Life is 10% what happens to us
90% how we react to it.
I’m pretty blessed. The people I’m surrounded by have made some insensitive comments; however, they are genuinely well meaning. In these cases, I just correct them and they usually and unnecessarily apologize.
Unfortunately, people close to me with invisible conditions have heard the following and they have heard them frequently. Even before I got sick, I knew these commenters had crossed the line and that many of them were being dismissive on purpose.
Being a health advocate and an individual who doesn’t get intimidated by other people’s inappropriate behavior, I usually responded on their behave. As you’ll see, my responses are a well blended combination of dry humor, sarcasm and stand-my-ground stubbornness. I’m a strong believer in standing tall in your own defense and since humor, sarcasm and stubbornness are just who I am, this is how I defend myself and those close to me.
Its very important for us to NOT get emotional when encountering a rude person:
- They may actually be well meaning and not realize how they are coming across.
- If they are being mean for whatever reason, we don’t need to give them power over our emotions. We can vent to someone we trust at a later time.
- Our health is already compromised. Chances are, it would be in our best interest to not get emotionally twisted up. Conserve energy!
#1 – I’m so glad to see you out and about. You must be feeling better ~ I’m glad to see me out and about, too. I wish I felt better, though.
#2 – You need to get out more ~ You are absolutely right. I’ll do that tomorrow.
#3 – That’s what they diagnose someone with if they don’t know what you have ~ And that is what someone ignorant of the topic says.
#4 – You should just pray harder ~ You should read the Bible; doesn’t mention “no physical pain with prayer.”
#5 – You’re too young to be sick/ handicapped ~ Don’t be ignorant. Few illnesses are restricted to age. NOTE: This has to be one of the most frustratingly ignorant comments regarding illness I have heard.

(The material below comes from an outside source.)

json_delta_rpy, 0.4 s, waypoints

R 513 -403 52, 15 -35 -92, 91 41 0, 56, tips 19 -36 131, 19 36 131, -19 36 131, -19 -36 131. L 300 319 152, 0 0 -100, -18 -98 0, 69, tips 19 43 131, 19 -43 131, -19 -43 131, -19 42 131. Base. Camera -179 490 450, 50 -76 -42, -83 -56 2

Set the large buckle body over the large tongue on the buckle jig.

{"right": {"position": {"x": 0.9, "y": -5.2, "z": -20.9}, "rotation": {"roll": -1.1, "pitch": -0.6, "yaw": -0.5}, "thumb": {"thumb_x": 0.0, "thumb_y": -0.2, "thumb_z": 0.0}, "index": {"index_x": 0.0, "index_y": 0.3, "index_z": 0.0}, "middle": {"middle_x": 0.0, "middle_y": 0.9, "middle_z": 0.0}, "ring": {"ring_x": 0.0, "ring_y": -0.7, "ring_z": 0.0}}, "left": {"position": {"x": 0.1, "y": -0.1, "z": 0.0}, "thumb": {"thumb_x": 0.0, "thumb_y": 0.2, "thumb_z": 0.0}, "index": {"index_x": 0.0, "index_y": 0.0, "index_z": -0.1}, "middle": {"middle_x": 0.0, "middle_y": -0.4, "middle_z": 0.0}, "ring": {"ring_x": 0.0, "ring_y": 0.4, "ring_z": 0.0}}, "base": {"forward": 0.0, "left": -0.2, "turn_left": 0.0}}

#6 – I don’t have the luxury of being sick ~ Being sick is one of my lesser valued luxurious, indeed.
#7 – You’re sick again? ~ Its a chronic thing; it didn’t stop.
#8 – I wish I could just sit around all day ~ No, no you wouldn’t.

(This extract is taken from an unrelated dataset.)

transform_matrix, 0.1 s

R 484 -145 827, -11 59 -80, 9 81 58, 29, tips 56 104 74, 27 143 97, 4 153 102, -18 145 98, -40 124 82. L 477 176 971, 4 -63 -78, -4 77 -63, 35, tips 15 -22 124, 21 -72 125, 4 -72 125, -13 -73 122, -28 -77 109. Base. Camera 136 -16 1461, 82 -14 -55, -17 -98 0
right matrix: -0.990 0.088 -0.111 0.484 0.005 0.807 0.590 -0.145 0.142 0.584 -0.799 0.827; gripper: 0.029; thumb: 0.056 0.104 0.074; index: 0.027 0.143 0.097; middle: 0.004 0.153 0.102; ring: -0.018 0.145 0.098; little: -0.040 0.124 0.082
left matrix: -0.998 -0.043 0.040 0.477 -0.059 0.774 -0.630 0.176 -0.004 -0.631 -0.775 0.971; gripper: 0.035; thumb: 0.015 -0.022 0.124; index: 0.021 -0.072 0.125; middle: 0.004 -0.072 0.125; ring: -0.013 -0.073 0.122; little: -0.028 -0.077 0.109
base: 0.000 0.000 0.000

#9 – There are easier ways to get attention ~ Like being unnecessarily rude?
#10 – I’d be sick all the time too if I saw as many doctors as you do ~ I don’t follow you. NOTE: I have asked but still to this day, I have not received an explanation to what this means.
#11 – I have this juice/ supplement/ food that works wonders… ~ I have sensitive lower bowels. I can go into detail if that’s your thing.
#12 – You should try working through the depression/ stress/ pain. That’s what I do ~ I’ve done that and it exacerbated my problems.
#13 – There are people out there who have it worse than you do ~ Don’t be dismissive of what I’m going through. I don’t need that kind of malarkey in my life.
#14 – Your illness is caused by stress/ depression/ anxiety ~ No, no its not.
#15 – You can’t be in that much pain ~ That is incredibly rude and don’t say that to me again.
#16 – You take too many medications ~ The medications I take are between me and my doctor and, quite frankly, its none of your business.
#17 – No pain, no gain! ~ That’s a load bull and a dangerous philosophy.
#18 – I know someone with that condition and they do just fine ~ If medical science has proven anything, its that every person is different so I’m not entirely certain how you knowing a person with a similar condition as me has anything to do with how I feel.
#19 – When are you going to get rid of that cane? ~ When you sit and spin on it. NOTE: Probably shouldn’t say this one… I did tell a person this when they were commenting at a friend of mine who has a spinal cord injury. SECOND NOTE: The commenter was actually being mean.
#20 – You look so well! ~ Thank you. I buy my make-up at the drugstore. NOTE: I have an injured male friend who responds this way as well. Dismiss them with humor!
I’ve noticed a strange phenomenon where some people seem to get jealous of other people getting attention; jealous even if the attention is for an undesirable condition.
I don’t understand why.
Good news, though, is that deliberately mean people are the minority. I know this because I have such great people in my life and only occasionally deal with the above comments.
With all that said, I’ll leave you with some of the absolute best advice I have ever received for responding to not-requested advice and commentary…
Simply nod and then continue doing it your way.
I hope you all have a wonderful weekend and remember that if someone is trying to drag you down, it means that you are above them.